Lorsque l’enfant regarde la montagne
1988
une nouvelle de Jean-Pierre Velly
publiee en 1991 dans un catalogue de la Galleria Don Chisciotte
Il fait froid en cette fin de novembre, dans la cour de l’école. Un enfant est là, les mains dans les poches, et il regarde.Il regarde les autres qui, heureux, jouent aux billes; mais il regarde surtout leurs billes. L’enfant dont je vous parle, n’avait pas de billes dans ses poches ; il avait les yeux noirs, profonds et scintillants comme la nuit.
Dans ses rêves nocturnes, les étoiles se transformaient en billes. . . . et voilà la Grande Ourse, roulant sur fond de tapis de velour noir, comme le jeu dans la cour de l’école, un jeu de comètes, astres et d’étoiles qui roulent, se croisent, se heurtent dans une explosion de lumière et de bruit. . . tellement de bruit que l’enfant se réveille.
- dans la tête des fragments d’astres- dans l’âme, des étincelles.
Ce fut une de ces étincelles - l’enfant en fut enflammé subitement, et son âme fut envahie par un feu destiné à durer - qui alimenta son espérance. Ainsi, à l’âge de sept ans, il garda soigneusement son projet. Quand il eut quinze ans, il se dit:"Je n’ai jamais possédé de billes, mais maintenant je vais réaliser mon rêve : je n’aurai qu’une bille, une seule, mais la plus grande, la plus belle, la plus parfaite....
........
Il salua son père, sa mère, et partit vers les montagnes.Il marcha des mois à travers champs, plaines et collines. Finalement il rejoignit les montagnes, en explora quelques-unes, en escalada d’autres; du haut des cimes, son regard parcourait le panorama à la recherche de celle qui se rapprochait le plus de l’image rêvée. Il la trouva enfin: les quelques rares arbres et buissons n’arrivaient pas à lui en dissimuler la surface d’ivoire : ces caractéristiques la distinguaient des montagnes sombres avoisinantes, dont les flans étaient, au contraire, couverts d’une végétation fournie et d’immenses arbres au tronc bien droit, comme prédestinés au sort qui les attendait: il les auraient bien utilisé pour ériger un immense échafaudage autour de sa montagne. Il se mit au travail......
Le temps passa. . .
La montagne blanche fut peu à peu prisonnière d’une toile d’araignée de bois.Le jour arriva finalement où elle fut totalement sa captive, sans possibilité de fuite. Il avait apporté avec lui, en plus de ses outils pour sculpter, quelques objets ayant la forme d’un parfait demi-cercle qui l’aideraient à corriger son travail durant son exécution.

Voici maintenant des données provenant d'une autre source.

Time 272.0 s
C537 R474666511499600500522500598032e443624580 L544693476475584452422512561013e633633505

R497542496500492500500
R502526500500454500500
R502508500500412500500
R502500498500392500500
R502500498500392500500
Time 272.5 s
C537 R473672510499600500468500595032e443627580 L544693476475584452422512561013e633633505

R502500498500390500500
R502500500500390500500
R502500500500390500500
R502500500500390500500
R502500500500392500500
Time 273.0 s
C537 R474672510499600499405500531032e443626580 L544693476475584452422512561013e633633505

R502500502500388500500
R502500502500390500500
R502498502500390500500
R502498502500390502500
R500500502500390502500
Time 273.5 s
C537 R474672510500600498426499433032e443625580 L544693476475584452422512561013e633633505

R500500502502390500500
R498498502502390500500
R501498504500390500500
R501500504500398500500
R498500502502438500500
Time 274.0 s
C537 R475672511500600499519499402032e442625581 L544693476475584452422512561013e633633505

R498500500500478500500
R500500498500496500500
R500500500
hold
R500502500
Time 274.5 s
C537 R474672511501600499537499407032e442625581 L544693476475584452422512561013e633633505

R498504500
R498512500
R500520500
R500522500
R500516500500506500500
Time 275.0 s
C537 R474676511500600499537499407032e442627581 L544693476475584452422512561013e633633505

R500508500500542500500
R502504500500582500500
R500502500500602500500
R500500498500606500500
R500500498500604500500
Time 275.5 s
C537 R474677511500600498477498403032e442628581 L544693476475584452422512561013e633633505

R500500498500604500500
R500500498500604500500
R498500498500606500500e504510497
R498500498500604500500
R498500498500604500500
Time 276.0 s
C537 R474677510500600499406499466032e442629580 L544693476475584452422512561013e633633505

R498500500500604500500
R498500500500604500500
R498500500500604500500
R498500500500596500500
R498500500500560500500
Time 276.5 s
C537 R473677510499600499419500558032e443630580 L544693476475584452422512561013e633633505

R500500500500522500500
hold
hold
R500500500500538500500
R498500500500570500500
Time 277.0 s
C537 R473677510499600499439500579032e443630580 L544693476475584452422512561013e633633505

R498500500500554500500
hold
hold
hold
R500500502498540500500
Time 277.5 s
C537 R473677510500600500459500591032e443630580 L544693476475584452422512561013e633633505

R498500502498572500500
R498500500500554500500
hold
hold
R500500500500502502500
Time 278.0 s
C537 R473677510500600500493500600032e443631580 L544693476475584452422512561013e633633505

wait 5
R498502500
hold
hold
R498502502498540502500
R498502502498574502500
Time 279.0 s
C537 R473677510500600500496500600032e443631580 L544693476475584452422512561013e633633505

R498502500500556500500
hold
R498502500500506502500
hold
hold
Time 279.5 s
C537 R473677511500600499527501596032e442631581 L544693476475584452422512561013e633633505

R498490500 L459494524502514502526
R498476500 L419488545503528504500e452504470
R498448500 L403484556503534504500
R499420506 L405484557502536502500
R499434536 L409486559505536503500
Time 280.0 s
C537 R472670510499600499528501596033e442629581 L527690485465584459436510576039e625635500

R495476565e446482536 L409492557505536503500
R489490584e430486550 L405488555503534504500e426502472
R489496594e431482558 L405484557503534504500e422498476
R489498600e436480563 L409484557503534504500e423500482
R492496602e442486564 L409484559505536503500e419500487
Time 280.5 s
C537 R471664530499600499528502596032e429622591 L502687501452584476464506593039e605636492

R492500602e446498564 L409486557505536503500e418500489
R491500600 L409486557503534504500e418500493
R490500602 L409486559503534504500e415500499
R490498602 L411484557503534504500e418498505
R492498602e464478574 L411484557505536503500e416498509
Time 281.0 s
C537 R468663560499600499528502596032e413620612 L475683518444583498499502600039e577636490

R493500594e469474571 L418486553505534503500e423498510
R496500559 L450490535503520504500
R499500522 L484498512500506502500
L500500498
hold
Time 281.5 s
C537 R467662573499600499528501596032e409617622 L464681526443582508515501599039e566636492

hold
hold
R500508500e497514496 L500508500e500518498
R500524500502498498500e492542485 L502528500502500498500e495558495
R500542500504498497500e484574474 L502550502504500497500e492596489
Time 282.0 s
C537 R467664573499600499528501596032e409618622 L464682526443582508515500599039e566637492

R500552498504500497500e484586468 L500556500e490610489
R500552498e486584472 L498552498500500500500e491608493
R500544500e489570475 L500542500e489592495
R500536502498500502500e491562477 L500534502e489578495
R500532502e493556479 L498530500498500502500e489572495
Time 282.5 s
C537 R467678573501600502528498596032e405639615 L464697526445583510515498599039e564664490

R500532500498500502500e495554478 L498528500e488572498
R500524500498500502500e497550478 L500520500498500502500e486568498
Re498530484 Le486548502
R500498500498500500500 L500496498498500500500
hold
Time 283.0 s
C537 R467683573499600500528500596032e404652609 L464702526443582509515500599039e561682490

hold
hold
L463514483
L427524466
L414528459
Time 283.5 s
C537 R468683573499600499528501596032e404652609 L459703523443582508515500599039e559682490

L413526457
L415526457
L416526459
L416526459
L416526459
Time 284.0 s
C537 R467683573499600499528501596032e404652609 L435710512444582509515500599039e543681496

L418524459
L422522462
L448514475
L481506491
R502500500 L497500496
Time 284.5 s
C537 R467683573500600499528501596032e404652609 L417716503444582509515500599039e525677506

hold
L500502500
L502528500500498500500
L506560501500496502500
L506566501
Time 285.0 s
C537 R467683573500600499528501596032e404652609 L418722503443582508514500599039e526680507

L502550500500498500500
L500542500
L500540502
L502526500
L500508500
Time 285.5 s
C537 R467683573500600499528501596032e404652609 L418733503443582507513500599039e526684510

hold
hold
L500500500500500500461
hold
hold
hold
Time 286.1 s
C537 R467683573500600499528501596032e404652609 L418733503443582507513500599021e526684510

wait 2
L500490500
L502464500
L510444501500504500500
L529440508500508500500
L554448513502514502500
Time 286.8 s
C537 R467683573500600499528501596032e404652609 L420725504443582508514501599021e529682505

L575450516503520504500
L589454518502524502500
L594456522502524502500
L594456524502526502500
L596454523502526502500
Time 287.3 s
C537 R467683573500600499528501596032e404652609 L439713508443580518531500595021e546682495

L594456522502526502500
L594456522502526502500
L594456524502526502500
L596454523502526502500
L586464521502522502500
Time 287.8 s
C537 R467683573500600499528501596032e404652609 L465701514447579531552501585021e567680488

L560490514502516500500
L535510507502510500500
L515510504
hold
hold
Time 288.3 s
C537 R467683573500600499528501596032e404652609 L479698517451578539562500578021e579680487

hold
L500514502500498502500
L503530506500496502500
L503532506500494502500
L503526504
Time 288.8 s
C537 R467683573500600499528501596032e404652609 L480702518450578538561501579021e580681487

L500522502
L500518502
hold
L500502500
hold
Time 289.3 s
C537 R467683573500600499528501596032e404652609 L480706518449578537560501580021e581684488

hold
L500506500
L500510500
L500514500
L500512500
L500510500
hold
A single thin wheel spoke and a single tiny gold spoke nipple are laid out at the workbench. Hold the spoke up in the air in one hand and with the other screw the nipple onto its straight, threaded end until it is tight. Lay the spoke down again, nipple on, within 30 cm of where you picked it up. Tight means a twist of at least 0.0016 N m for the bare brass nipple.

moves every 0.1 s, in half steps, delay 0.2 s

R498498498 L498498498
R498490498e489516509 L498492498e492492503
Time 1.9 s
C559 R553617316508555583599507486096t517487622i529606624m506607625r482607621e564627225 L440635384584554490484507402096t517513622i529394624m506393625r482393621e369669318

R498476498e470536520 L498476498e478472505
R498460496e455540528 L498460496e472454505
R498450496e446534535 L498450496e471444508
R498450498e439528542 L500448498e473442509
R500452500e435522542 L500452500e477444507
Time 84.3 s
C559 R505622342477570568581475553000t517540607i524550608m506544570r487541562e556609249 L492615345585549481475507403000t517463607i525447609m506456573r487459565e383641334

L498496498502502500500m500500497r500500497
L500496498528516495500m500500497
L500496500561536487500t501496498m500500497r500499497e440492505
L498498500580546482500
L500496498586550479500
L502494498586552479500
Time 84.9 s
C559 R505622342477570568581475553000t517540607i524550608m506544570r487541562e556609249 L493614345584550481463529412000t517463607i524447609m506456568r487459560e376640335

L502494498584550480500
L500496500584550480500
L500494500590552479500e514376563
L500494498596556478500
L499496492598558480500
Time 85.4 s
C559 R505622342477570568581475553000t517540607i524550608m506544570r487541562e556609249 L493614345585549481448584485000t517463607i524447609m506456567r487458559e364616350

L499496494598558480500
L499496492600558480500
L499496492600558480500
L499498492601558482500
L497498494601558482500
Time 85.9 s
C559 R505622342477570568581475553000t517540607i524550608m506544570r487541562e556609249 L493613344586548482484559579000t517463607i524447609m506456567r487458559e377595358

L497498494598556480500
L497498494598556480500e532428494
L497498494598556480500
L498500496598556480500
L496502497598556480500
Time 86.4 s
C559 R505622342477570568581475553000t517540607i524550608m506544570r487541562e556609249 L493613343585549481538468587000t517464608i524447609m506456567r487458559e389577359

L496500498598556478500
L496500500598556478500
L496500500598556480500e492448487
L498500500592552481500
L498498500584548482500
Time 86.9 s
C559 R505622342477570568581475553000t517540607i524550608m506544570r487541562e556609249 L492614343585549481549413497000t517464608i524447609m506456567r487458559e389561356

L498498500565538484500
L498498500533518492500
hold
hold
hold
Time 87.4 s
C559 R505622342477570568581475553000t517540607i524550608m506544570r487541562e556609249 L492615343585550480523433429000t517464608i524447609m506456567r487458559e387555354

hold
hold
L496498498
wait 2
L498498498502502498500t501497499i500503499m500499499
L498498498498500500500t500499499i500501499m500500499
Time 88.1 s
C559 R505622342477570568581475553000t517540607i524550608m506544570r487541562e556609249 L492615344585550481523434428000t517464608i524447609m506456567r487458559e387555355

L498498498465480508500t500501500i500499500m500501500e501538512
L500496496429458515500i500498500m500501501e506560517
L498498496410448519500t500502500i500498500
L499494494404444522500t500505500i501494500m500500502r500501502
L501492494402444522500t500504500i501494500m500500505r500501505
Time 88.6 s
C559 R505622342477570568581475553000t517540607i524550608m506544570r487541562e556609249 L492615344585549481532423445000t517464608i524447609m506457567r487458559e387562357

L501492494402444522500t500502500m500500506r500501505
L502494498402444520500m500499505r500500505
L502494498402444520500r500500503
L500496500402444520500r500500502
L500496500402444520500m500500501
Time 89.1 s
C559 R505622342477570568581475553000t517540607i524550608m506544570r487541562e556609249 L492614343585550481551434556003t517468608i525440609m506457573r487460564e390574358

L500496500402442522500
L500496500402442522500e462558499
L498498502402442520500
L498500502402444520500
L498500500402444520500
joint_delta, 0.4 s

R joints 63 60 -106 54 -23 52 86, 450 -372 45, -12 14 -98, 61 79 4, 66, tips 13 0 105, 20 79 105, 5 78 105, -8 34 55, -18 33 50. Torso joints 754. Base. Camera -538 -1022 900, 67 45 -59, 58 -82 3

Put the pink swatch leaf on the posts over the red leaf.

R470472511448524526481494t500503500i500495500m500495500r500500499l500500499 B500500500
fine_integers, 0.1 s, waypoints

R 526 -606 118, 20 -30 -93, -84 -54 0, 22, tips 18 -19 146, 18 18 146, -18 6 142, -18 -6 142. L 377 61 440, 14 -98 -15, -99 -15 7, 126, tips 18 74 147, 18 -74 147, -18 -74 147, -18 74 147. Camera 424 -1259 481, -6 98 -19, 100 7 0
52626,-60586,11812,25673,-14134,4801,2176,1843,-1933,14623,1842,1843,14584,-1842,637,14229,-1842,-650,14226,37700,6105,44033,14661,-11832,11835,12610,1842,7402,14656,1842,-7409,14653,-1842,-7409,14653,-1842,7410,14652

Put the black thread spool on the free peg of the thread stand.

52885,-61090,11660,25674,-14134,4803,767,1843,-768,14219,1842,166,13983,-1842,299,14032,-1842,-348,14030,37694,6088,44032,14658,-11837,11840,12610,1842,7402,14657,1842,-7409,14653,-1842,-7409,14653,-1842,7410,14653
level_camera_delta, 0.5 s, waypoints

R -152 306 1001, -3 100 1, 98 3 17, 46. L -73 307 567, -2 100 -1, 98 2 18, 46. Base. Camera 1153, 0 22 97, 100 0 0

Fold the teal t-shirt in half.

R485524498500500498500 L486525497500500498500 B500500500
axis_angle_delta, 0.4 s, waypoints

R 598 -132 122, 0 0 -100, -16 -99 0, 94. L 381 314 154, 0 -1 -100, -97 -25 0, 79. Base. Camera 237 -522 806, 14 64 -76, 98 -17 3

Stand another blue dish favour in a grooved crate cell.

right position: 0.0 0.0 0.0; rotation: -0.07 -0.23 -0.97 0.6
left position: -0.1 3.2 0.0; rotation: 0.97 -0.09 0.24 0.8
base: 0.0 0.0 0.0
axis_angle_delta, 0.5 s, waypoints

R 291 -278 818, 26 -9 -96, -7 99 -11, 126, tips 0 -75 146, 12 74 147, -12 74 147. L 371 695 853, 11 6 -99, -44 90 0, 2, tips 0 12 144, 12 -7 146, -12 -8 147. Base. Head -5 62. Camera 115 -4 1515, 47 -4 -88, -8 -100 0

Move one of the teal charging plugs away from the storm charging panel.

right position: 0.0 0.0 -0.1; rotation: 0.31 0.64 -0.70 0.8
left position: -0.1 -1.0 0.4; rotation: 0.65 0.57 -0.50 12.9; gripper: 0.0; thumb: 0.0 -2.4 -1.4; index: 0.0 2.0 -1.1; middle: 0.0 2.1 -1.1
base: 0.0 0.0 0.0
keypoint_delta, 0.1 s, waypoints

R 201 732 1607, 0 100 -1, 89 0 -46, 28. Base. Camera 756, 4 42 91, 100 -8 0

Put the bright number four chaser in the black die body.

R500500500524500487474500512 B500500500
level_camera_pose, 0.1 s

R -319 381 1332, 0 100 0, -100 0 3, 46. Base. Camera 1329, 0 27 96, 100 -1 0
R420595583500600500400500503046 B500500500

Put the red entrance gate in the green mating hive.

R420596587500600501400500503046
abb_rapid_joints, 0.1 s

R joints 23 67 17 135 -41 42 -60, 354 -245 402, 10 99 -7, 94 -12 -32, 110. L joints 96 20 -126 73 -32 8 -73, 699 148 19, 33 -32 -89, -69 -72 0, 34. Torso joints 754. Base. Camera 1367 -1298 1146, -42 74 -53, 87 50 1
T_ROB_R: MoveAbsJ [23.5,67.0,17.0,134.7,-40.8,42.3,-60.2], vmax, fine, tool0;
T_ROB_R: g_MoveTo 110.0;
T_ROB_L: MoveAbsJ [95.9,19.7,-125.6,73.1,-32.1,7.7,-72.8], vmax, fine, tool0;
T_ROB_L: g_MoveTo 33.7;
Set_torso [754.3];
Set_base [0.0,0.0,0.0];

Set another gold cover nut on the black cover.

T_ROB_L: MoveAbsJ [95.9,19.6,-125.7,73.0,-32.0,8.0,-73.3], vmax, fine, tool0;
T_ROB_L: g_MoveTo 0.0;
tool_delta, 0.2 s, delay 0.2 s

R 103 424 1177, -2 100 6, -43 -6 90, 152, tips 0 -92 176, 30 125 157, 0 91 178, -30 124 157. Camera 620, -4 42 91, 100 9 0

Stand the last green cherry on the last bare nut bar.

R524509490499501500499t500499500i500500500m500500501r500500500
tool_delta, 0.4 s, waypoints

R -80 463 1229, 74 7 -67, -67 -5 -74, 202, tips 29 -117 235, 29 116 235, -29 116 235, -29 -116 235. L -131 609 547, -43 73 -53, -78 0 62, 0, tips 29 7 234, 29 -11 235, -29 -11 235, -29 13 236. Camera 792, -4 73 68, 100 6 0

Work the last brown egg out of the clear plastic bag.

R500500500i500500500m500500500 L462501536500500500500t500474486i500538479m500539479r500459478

Il commença à sculpter la montagne en attaquant les pics et en nivelant les aspérités, érodant la cime; et la montagne commença à prendre forme, s’arrondissant, et, comme il arrive parfois au ventre des femmes, prenant petit à petit une rotondité mobile, vivante (bien que dans sa prison de bois).Et lui, infatigable, grimpait sur les hauteurs environnantes pour mieux observer l’avancement de son travail, contrôlait le profil de la roche, en vérifiait les proportions, descendait de son point d’observation, remontait sur l’énorme échafaudage et continuait son oeuvre.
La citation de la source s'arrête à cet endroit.